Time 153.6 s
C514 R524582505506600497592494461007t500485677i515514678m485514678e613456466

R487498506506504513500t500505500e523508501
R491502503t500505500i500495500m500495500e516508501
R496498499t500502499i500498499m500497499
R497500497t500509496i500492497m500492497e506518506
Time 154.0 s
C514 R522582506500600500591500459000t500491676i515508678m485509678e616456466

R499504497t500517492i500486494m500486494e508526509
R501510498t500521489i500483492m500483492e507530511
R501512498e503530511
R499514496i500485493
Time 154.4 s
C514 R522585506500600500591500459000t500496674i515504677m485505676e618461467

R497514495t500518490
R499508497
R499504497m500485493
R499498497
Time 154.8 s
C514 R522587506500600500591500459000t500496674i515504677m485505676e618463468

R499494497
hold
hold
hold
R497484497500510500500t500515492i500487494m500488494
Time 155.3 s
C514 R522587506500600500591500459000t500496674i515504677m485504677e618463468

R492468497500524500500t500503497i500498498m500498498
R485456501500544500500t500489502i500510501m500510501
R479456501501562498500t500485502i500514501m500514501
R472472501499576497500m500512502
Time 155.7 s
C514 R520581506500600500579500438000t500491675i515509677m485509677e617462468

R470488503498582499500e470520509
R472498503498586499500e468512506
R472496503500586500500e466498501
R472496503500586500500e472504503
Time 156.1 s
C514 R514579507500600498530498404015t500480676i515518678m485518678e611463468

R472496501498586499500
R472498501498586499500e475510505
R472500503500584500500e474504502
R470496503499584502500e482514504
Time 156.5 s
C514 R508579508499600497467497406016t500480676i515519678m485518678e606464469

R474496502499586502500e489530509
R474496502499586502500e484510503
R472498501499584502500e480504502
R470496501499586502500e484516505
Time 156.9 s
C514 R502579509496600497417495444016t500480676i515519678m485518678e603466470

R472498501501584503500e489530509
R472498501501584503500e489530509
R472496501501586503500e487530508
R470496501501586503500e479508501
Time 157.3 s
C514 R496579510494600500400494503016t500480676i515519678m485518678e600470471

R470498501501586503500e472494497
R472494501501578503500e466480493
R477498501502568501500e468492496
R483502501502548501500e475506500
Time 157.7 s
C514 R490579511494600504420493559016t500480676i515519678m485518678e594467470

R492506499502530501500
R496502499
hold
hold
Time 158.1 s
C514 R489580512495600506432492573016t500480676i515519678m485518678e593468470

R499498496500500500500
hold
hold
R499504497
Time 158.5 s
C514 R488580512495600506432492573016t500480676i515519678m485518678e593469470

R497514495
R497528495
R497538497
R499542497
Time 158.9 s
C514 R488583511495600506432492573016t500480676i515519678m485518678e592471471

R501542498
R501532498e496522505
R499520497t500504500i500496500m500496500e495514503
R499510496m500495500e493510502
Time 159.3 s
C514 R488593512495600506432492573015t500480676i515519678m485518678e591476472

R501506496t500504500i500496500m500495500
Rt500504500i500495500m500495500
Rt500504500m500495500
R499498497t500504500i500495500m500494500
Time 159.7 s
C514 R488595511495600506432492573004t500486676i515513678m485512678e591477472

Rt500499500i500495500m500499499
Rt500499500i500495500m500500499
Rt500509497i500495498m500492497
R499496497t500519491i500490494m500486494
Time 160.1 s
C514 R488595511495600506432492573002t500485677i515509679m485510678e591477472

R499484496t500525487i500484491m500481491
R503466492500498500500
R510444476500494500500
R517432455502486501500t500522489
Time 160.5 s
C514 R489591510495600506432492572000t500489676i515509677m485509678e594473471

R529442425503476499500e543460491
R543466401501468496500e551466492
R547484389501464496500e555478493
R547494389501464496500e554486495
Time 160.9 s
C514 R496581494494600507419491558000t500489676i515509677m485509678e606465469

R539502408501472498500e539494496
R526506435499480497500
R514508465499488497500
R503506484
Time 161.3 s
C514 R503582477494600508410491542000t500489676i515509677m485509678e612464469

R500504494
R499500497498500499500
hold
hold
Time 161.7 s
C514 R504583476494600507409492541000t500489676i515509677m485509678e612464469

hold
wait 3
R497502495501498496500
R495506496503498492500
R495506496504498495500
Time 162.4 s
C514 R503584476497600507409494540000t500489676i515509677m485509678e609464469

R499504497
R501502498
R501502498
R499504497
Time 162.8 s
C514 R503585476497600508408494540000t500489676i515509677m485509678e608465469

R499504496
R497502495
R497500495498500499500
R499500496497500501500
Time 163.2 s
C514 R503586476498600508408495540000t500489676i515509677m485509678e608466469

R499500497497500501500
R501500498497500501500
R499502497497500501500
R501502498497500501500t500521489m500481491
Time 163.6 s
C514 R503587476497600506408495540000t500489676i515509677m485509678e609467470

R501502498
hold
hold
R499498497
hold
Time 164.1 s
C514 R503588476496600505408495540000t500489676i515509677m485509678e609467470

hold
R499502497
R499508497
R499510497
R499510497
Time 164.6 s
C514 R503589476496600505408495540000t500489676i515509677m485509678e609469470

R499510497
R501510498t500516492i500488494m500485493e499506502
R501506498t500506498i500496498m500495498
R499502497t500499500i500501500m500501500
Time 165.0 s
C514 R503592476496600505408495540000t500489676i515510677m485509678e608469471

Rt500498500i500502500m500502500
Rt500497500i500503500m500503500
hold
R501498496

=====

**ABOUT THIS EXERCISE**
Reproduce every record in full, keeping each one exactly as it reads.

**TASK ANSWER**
Time 153.6 s
C514 R524582505506600497592494461007t500485677i515514678m485514678e613456466

R487498506506504513500t500505500e523508501
R491502503t500505500i500495500m500495500e516508501
R496498499t500502499i500498499m500497499
R497500497t500509496i500492497m500492497e506518506
Time 154.0 s
C514 R522582506500600500591500459000t500491676i515508678m485509678e616456466

R499504497t500517492i500486494m500486494e508526509
R501510498t500521489i500483492m500483492e507530511
R501512498e503530511
R499514496i500485493
Time 154.4 s
C514 R522585506500600500591500459000t500496674i515504677m485505676e618461467

R497514495t500518490
R499508497
R499504497m500485493
R499498497
Time 154.8 s
C514 R522587506500600500591500459000t500496674i515504677m485505676e618463468

R499494497
hold
hold
hold
R497484497500510500500t500515492i500487494m500488494
Time 155.3 s
C514 R522587506500600500591500459000t500496674i515504677m485504677e618463468

R492468497500524500500t500503497i500498498m500498498
R485456501500544500500t500489502i500510501m500510501
R479456501501562498500t500485502i500514501m500514501
R472472501499576497500m500512502
Time 155.7 s
C514 R520581506500600500579500438000t500491675i515509677m485509677e617462468

R470488503498582499500e470520509
R472498503498586499500e468512506
R472496503500586500500e466498501
R472496503500586500500e472504503
Time 156.1 s
C514 R514579507500600498530498404015t500480676i515518678m485518678e611463468

R472496501498586499500
R472498501498586499500e475510505
R472500503500584500500e474504502
R470496503499584502500e482514504
Time 156.5 s
C514 R508579508499600497467497406016t500480676i515519678m485518678e606464469

R474496502499586502500e489530509
R474496502499586502500e484510503
R472498501499584502500e480504502
R470496501499586502500e484516505
Time 156.9 s
C514 R502579509496600497417495444016t500480676i515519678m485518678e603466470

R472498501501584503500e489530509
R472498501501584503500e489530509
R472496501501586503500e487530508
R470496501501586503500e479508501
Time 157.3 s
C514 R496579510494600500400494503016t500480676i515519678m485518678e600470471

R470498501501586503500e472494497
R472494501501578503500e466480493
R477498501502568501500e468492496
R483502501502548501500e475506500
Time 157.7 s
C514 R490579511494600504420493559016t500480676i515519678m485518678e594467470

R492506499502530501500
R496502499
hold
hold
Time 158.1 s
C514 R489580512495600506432492573016t500480676i515519678m485518678e593468470

R499498496500500500500
hold
hold
R499504497
Time 158.5 s
C514 R488580512495600506432492573016t500480676i515519678m485518678e593469470

R497514495
R497528495
R497538497
R499542497
Time 158.9 s
C514 R488583511495600506432492573016t500480676i515519678m485518678e592471471

R501542498
R501532498e496522505
R499520497t500504500i500496500m500496500e495514503
R499510496m500495500e493510502
Time 159.3 s
C514 R488593512495600506432492573015t500480676i515519678m485518678e591476472

R501506496t500504500i500496500m500495500
Rt500504500i500495500m500495500
Rt500504500m500495500
R499498497t500504500i500495500m500494500
Time 159.7 s
C514 R488595511495600506432492573004t500486676i515513678m485512678e591477472

Rt500499500i500495500m500499499
Rt500499500i500495500m500500499
Rt500509497i500495498m500492497
R499496497t500519491i500490494m500486494
Time 160.1 s
C514 R488595511495600506432492573002t500485677i515509679m485510678e591477472

R499484496t500525487i500484491m500481491
R503466492500498500500
R510444476500494500500
R517432455502486501500t500522489
Time 160.5 s
C514 R489591510495600506432492572000t500489676i515509677m485509678e594473471

R529442425503476499500e543460491
R543466401501468496500e551466492
R547484389501464496500e555478493
R547494389501464496500e554486495
Time 160.9 s
C514 R496581494494600507419491558000t500489676i515509677m485509678e606465469

R539502408501472498500e539494496
R526506435499480497500
R514508465499488497500
R503506484
Time 161.3 s
C514 R503582477494600508410491542000t500489676i515509677m485509678e612464469

R500504494
R499500497498500499500
hold
hold
Time 161.7 s
C514 R504583476494600507409492541000t500489676i515509677m485509678e612464469

hold
wait 3
R497502495501498496500
R495506496503498492500
R495506496504498495500
Time 162.4 s
C514 R503584476497600507409494540000t500489676i515509677m485509678e609464469

R499504497
R501502498
R501502498
R499504497
Time 162.8 s
C514 R503585476497600508408494540000t500489676i515509677m485509678e608465469

R499504496
R497502495
R497500495498500499500
R499500496497500501500
Time 163.2 s
C514 R503586476498600508408495540000t500489676i515509677m485509678e608466469

R499500497497500501500
R501500498497500501500
R499502497497500501500
R501502498497500501500t500521489m500481491
Time 163.6 s
C514 R503587476497600506408495540000t500489676i515509677m485509678e609467470

R501502498
hold
hold
R499498497
hold
Time 164.1 s
C514 R503588476496600505408495540000t500489676i515509677m485509678e609467470

hold
R499502497
R499508497
R499510497
R499510497
Time 164.6 s
C514 R503589476496600505408495540000t500489676i515509677m485509678e609469470

R499510497
R501510498t500516492i500488494m500485493e499506502
R501506498t500506498i500496498m500495498
R499502497t500499500i500501500m500501500
Time 165.0 s
C514 R503592476496600505408495540000t500489676i515510677m485509678e608469471

Rt500498500i500502500m500502500
Rt500497500i500503500m500503500
hold
R501498496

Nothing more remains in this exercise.